For many users, Microsoft’s PDF and XPS Converter for Office 2007 simply doesn’t work. It’s not that I have anything against it per se, but it seems to be plagued by a bug: some users can use it without any issues; other users always get this error message:

Office 2007 PDF Error
“The file is in use by another application or user.” I’ve done all kinds of Googling (Binging?) about this, to no specific avail. The error message is a general Windows error, legitimately displayed if someone else (or a hung application) has grabbed and edited a file that you currently have open and that you’re trying to save.
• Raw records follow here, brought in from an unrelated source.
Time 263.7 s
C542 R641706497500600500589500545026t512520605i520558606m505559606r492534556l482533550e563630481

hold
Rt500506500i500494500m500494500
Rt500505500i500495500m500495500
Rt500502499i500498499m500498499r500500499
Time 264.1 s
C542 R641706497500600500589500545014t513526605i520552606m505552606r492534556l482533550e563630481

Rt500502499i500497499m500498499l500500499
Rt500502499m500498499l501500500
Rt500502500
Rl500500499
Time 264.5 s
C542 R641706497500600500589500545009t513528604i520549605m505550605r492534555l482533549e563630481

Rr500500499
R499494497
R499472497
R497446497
There’s enough information about this to make me think this is a ‘known issue’ but not enough to actually help me resolve it. I’ve reinstalled it twice already. I’ve tried changing the PDF output location to another folder – and that works in about 20% of occurrences. Nothing conclusive then, but it’s just too irritating for those situations where you need to – quickly! – make a PDF. (Personally, what I love the most about this error message is the link at the bottom: “Was this information helpful?” – “Hm, no, not really.”)
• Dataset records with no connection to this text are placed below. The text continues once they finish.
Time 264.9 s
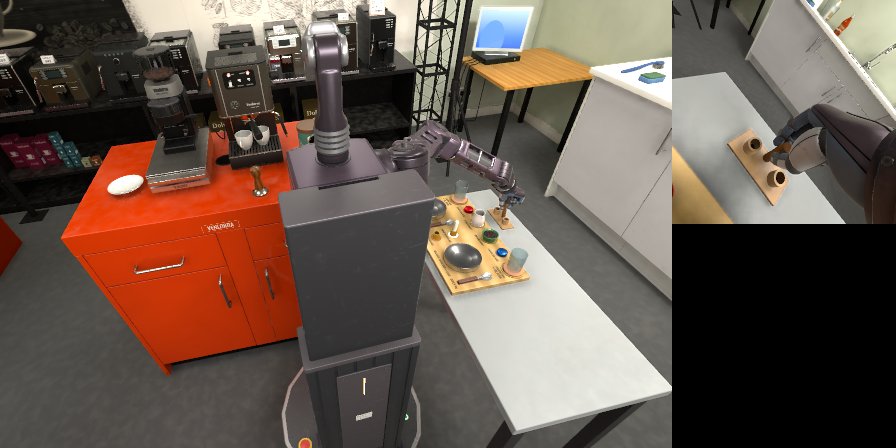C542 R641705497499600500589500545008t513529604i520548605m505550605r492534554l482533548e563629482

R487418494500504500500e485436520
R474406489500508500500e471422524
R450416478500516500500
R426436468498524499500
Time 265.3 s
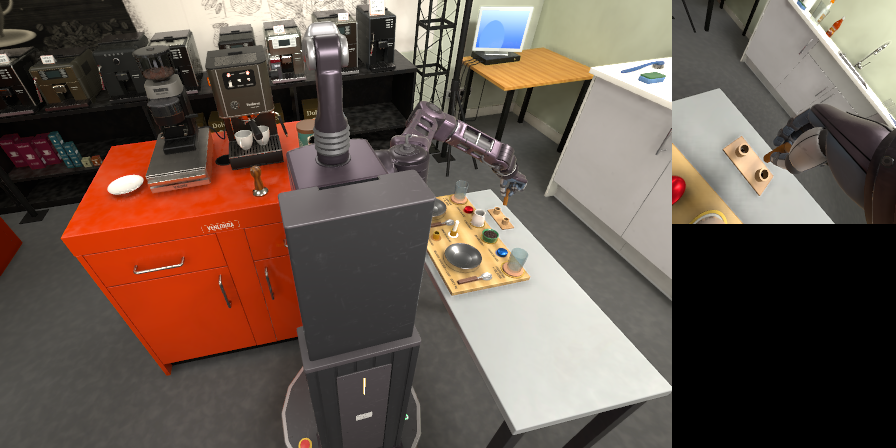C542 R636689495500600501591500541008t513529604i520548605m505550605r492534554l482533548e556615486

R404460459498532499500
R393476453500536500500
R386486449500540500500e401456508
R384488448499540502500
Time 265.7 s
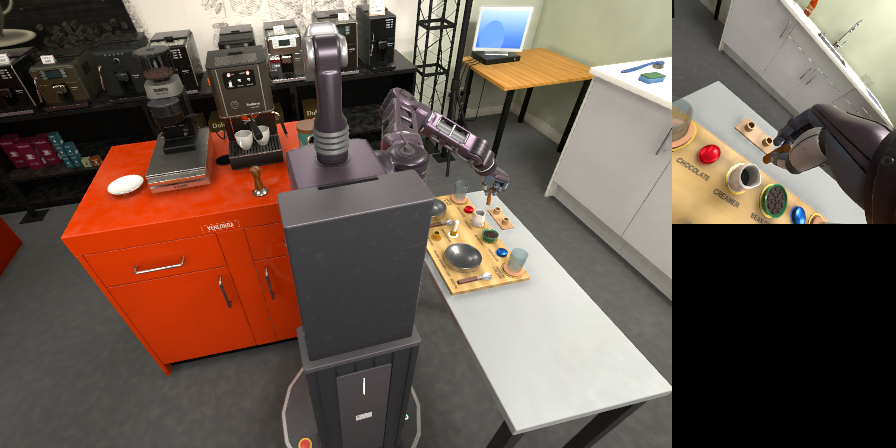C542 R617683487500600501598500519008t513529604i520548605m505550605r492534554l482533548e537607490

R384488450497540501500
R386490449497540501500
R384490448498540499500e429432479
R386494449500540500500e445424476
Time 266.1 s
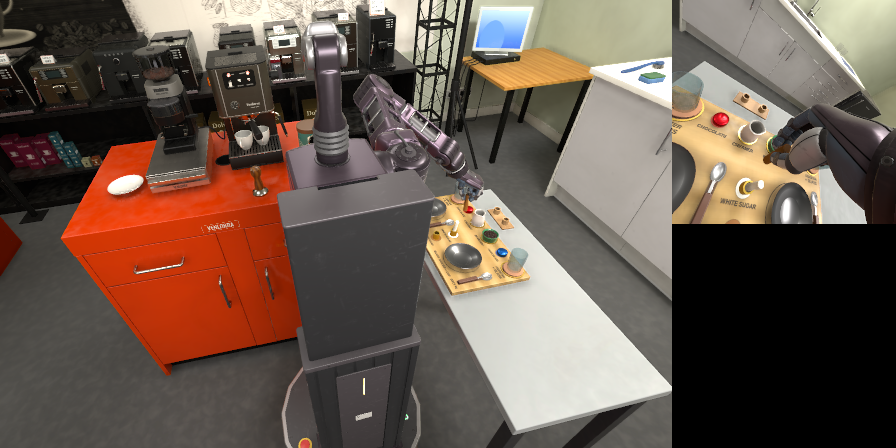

Back to the old school way of making PDFs: by using one of the myriad free Windows printer drivers that save as PDF. Since I’m using 64-bit Vista, I’m recommending “doPDF” which advertises itself to work on both 32 and 64-bit Vista. And it works great: it’s fast, consistent and its output is actually more reliable than the Office PDF converter’s (compared to PDFs generated on another machine with Microsoft’s utility, images PDFed with doPDF are more ‘readable,’ particularly those that were once vector/Office SmartArt/Visio diagrams and were pasted/inserted into Word).
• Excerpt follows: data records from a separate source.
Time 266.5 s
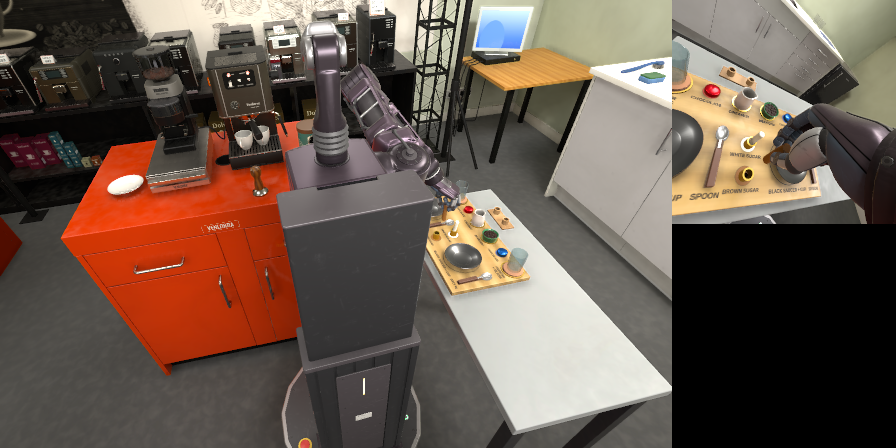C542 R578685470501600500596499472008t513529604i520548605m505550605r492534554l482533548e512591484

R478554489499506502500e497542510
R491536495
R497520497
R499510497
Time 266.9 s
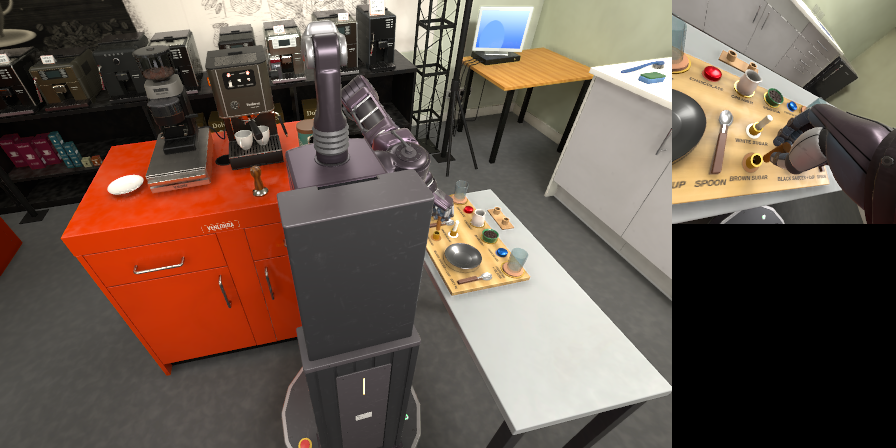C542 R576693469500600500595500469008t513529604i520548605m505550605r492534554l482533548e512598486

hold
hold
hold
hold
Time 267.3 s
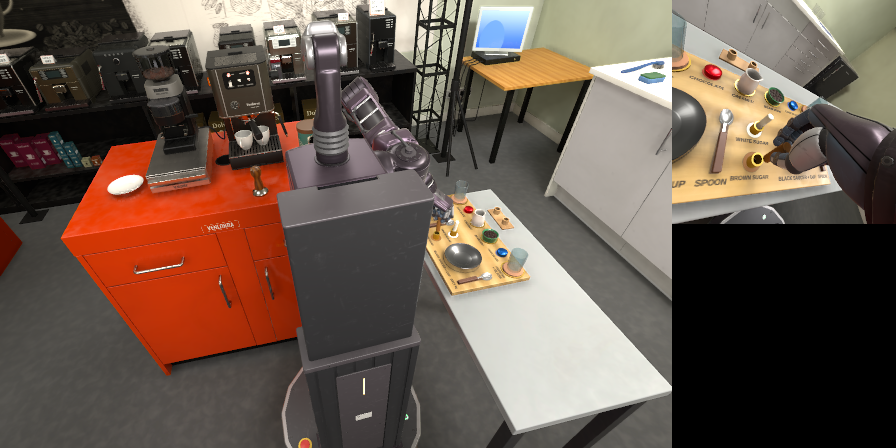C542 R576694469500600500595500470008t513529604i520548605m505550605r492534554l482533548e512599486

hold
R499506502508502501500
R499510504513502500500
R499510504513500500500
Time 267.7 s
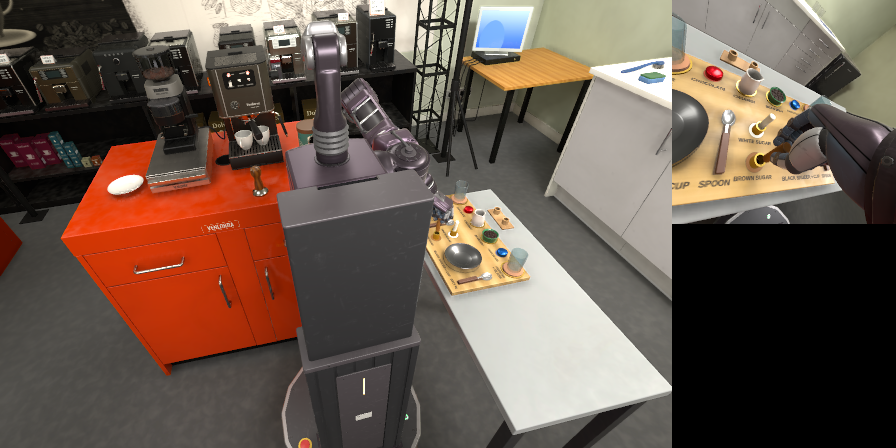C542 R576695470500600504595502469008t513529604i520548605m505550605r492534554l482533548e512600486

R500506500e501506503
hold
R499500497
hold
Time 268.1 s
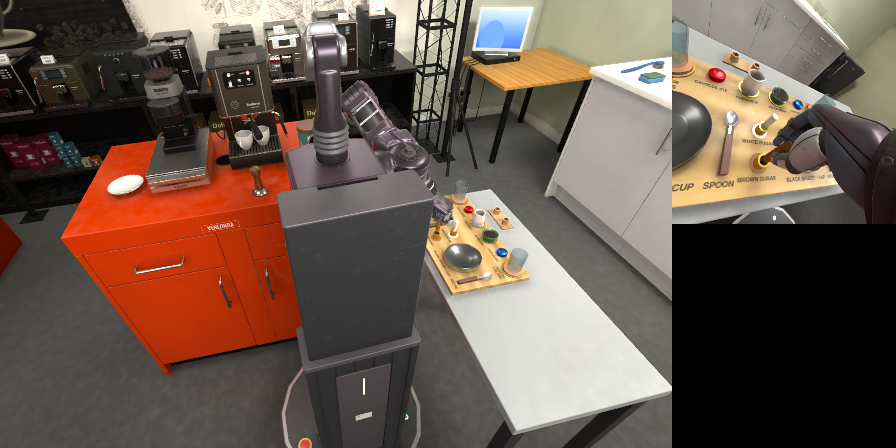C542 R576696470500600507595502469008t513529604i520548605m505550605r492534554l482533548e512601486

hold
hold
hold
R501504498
Configuration and use of doPDF couldn’t be simpler. After installing it, simply select it as your printer and print the document you’re working on. It works for any Windows application that can print. In the free version, the options are limited – but then again: how many options do you need when creating a PDF?

doPDF Printer Properties
You can set the resolution, page orientation, and that’s about it. Once you start printing, you can also select where to save the resulting PDF and whether or not you want to embed fonts. While embedding fonts results in a much larger file, I learned the hard way that in most cases, it’s the right thing to do (for example, one of the local print shops I use didn’t have ‘Calibri’ installed – they were using an earlier version of Office – and a recent document didn’t print out very well…).

doPDF Save As Dialogue
Like anything that’s free, doPDF is the little brother of a more configurable payware PDF printer driver called novaPDF. I can’t say anything about novaPDF because I haven’t tried it specifically. But if I ever find myself in need of greater configuration options during PDF creation, doPDF has established the company’s ability to write good software, and I would spend the money. (I suppose I should really consider getting Adobe Acrobat, but it seems very expensive for what it does. Adobe have become the victims of their PDF format’s success.)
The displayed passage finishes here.